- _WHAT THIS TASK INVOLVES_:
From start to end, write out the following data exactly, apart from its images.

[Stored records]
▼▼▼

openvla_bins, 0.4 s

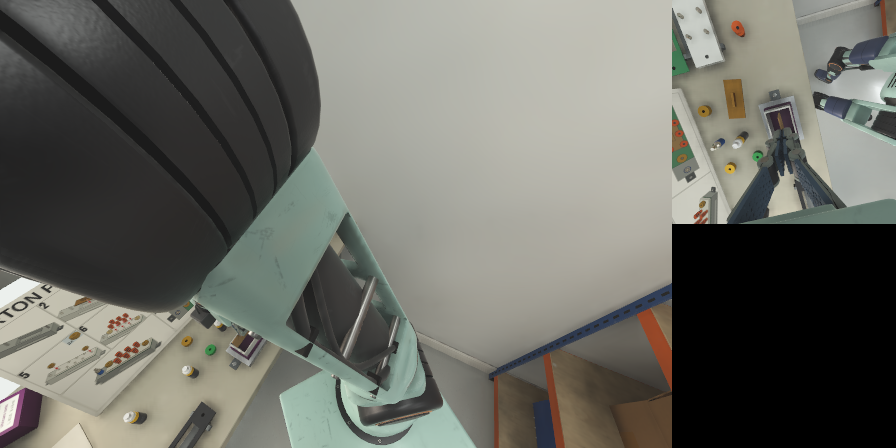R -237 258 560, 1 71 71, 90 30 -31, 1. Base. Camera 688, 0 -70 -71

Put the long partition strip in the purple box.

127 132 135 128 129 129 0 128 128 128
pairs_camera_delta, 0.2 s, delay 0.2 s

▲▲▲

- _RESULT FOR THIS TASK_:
openvla_bins, 0.4 s

R -237 258 560, 1 71 71, 90 30 -31, 1. Base. Camera 688, 0 -70 -71

Put the long partition strip in the purple box.

127 132 135 128 129 129 0 128 128 128
pairs_camera_delta, 0.2 s, delay 0.2 s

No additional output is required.